Debido a esto, reiniciar a menudo lleva más tiempo que apagar y reiniciar en modo fastboot.

Microsoft explicó que esta es la razón por la que muchas fallas del sistema se pueden resolver reiniciando, pero simplemente apagándolo no funciona.

Por ejemplo, cuando un controlador de hardware tiene una anomalía, se produce un error de servicio en segundo plano o un componente del sistema entra en un estado anormal, estos problemas pueden guardarse juntos en la instantánea del sistema generada mediante el inicio rápido. La próxima vez que el usuario inicie, se recargará el estado relevante, por lo que el problema persiste.

Cómo forzar el apagado sin habilitar el inicio rápido

Durante el proceso de reinicio, todos los estados del kernel se borrarán y restablecerán por completo, por lo que muchas fallas persistentes desaparecerán.

Microsoft explicó además que el sistema Windows consta principalmente de dos partes principales: el núcleo y el controlador. El kernel es responsable de administrar la memoria, los procesos y los recursos de hardware, mientras que el controlador es responsable de permitir que el sistema se comunique con hardware como tarjetas gráficas, tarjetas de red inalámbrica y dispositivos de almacenamiento.

En el modo fastboot, estos contenidos se guardan y restauran; reiniciar completamente recarga estos componentes críticos. Por lo tanto, desde una perspectiva técnica, reiniciar en realidad proporciona un proceso de actualización del sistema más completo que apagarlo.
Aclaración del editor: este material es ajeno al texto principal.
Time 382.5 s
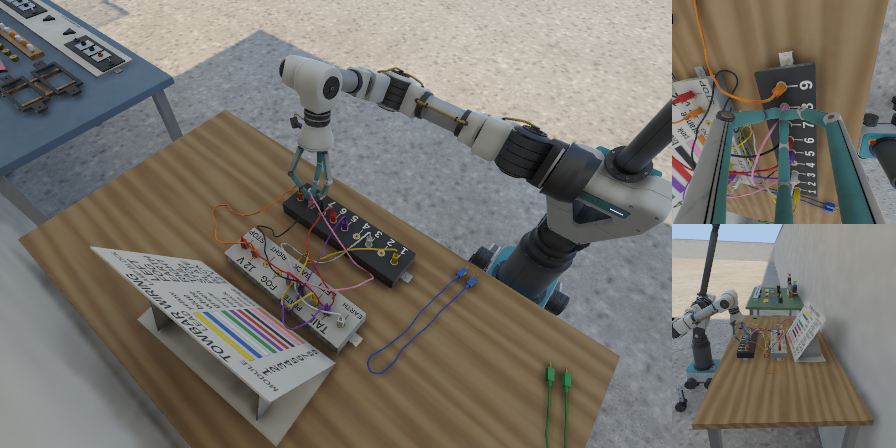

Este diseño nació originalmente en la era de los discos duros mecánicos. En ese momento, las computadoras generalmente arrancaban lentamente y un inicio rápido podía acortar significativamente el tiempo de espera, por lo que Microsoft lo promocionó como una característica predeterminada. Sin embargo, con la popularidad de los SSD, muchos usuarios rara vez se han dado cuenta de la diferencia entre "apagar" y "reiniciar" en la lógica operativa subyacente.

Microsoft declaró que si los usuarios encuentran problemas como retrasos en el sistema, anomalías en los controladores, fallas de red, periféricos no reconocidos o actualizaciones que no se pueden completar normalmente, en lugar de apagar y encender la computadora repetidamente, es mejor intentar primero realizar un reinicio completo.

Desde la implementación técnica del Windows moderno, "reiniciar" es el verdadero significado de reiniciar completamente el sistema, mientras que "apagar" suele parecerse más a un estado de suspensión rápido optimizado. Por lo tanto, en Windows 11, la forma más completa de actualizar el sistema no es apagarlo, sino utilizar el botón "reiniciar" de aspecto más común.